Israel is accustomed to this double standard. The U.N.’s Human Rights Council routinely issues baseless condemnations against Israel while ignoring the actions of some of the world’s worst human rights violators. Justification is sought for suicide bombers, while every Israeli act of self-defense, like the construction of a security barrier separating the territories from Israel proper, is redefined into an act of aggression. It’s news only when the suffering is on the other side, as when tens of thousands of hungry Palestinians broke through a fence along the Egyptian border that was intended to isolate Gaza following the takeover by Hamas.
Double standard

Monday, February 18, 2008 1:11:00 PM  
Blogger David Wearing said...

Abe - your's is a tantrum steeped in self-pity, riddled with distortions and falsehoods, and including parts that are simply outright incoherent. So its hard to know where to begin.

You talk of "the construction of a security barrier separating the territories from Israel proper". I'm sure you know very well that the "security barrier" is built on Palestinian land, not on the 67 border. That's why the International Court of Justice called in 2004 for the barrier to be pulled down. Because it is a land-grab, not a security measure. If it was a security measure, the wall would be on the border.

That's just the most glaring of the nonsenses in your post. The overall tone of self-pity should not pass without mention.

Israel is backed to the hilt by the most powerful state the world has ever seen, the US, including massive arms subsidies making Israel a peerless regional superpower. The US also buys off most of Israel's arab neighbours - Egypt, Saudi Arabia, Jordan, factions within Lebanon, plus the various gulf states.
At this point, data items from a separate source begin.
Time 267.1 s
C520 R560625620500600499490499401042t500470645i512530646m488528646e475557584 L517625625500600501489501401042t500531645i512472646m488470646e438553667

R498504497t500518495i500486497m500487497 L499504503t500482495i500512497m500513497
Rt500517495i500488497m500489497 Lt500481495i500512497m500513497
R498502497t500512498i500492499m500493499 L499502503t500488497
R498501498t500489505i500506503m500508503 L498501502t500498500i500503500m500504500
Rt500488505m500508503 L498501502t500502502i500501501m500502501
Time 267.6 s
The EU, including the UK, sells arms to Israel and barely raises a murmer against Israel's serial violations of international law, including theft of land, institutionalised torture and indiscriminate killing of civilians. Yes, woe to poor Israel, isolated in the world and suffering oppression and injustice from all sides. Truly the heart bleeds.
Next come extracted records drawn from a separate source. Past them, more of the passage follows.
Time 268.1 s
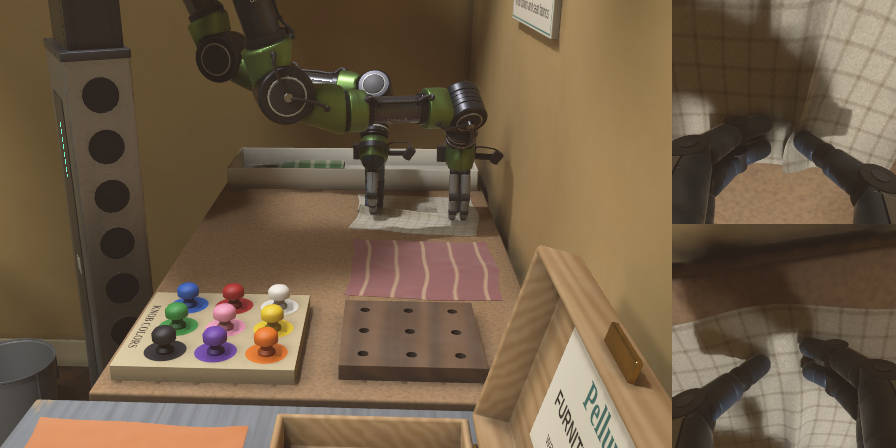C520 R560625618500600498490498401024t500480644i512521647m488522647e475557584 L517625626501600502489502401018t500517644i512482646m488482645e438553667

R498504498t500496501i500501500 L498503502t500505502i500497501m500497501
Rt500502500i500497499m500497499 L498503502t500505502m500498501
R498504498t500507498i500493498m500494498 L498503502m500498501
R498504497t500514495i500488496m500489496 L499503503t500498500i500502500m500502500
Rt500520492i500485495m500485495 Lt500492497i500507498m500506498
You say "No starvation what so ever occurred in Gaza". Its hard to know whether to take your version or that of Oxfam and the United Nations....but I think I'll go with them if its all the same to you.

What has Al-Qaeda to do with the rocketing of Sderot? Did you just get overexcited and list all the bad men in beards that jumped into your head?

No one says that Israel doesn't have the right to defend itself against terrorism. What Israel doesn't have the right to do is engage in terrorism itself, steal other people's land, practise kidnapping and torture (all documented by Amnesty, HRW and B'Tselem) and starve children because their parents voted the wrong way in an election. Not complicated, is it?